T cells are so named as they differentiate in the thymus. They are long lived and are involved in cell mediated immunity. They represent 60-80% of the circulating lymphocytes and all express the markers CD2, CD3 and CD7 as well as having T cell receptors (TCR). Each T cell has 30,000 TCRs each of which is identical and recognises antigens and major histocompatability complex (MHC) II.
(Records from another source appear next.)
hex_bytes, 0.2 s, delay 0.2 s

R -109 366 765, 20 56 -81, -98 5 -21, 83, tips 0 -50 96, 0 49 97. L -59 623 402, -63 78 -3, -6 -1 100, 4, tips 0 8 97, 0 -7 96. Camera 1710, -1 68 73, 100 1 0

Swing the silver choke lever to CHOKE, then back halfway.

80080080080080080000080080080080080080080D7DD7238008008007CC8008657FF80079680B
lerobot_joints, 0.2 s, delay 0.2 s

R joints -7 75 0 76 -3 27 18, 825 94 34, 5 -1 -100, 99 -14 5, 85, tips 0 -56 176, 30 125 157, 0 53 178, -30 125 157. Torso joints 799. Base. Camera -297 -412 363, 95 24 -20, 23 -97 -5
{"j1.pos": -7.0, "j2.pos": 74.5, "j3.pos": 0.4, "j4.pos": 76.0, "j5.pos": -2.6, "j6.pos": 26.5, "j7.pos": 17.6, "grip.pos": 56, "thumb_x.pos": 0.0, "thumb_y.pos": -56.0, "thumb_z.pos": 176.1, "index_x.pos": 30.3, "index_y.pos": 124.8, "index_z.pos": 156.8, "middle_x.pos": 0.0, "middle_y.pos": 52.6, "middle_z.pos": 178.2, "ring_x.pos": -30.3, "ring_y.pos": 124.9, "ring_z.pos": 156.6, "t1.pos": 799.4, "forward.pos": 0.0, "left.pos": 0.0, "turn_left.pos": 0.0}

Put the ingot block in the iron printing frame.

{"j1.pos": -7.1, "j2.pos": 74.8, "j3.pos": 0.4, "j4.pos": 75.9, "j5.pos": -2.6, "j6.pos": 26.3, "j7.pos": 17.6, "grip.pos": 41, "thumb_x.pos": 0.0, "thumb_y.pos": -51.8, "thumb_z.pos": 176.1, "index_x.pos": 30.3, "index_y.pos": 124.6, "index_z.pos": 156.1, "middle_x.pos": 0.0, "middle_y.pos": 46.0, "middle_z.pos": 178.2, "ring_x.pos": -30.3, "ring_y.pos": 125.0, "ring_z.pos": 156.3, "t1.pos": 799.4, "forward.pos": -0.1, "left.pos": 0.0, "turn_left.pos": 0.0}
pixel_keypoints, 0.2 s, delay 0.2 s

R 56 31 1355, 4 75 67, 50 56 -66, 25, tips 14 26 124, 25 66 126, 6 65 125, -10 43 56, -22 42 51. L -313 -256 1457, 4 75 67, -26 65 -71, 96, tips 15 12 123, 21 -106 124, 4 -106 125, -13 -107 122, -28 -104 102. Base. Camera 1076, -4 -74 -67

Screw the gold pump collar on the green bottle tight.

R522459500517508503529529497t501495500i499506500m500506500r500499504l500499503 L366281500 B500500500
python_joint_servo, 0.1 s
T cells are long lived and are involved in cell mediated immunity. Functionally they are divided by the expression of CD4+ or CD8+ markers. CD4+ T helper cells recognise antigens bound to MHC II complexes and are involved with the control of intracellular and extracellular pathogens; they can interact with CD8+, NK and dendritic cells or with B cells. Cytotoxic CD8+ T cells recognise the MHC I complex and destroy infected or neoplastic cells.
Thrombocytes are small anuclear fragments of megakaryocytes. They are membrane bound portions of the megakaryocyte cytoplasm and have a finely granular cytoplasm; they are much smaller than other blood cells at 2-3ľm and have a lifespan of around 10 days in the circulation.
As with erythrocytes, thrombocytes are derived from multipotential myeloid stem cells (CFU-GEMM). In the bone marrow CFU-GEMM cells differentiate into the megakaryocyte precursor cell the megakaryocyte CFU (CFU-Meg), under the influence of cytokines CFU-CSF and IL-3. Unlike other blood cells which undergo mitosis in the first few developmental stages, once the CFU-GEMM has differentiated into the CFU-Meg there is no further mitosis. The CFU-Meg then develops into the megakaryoblast.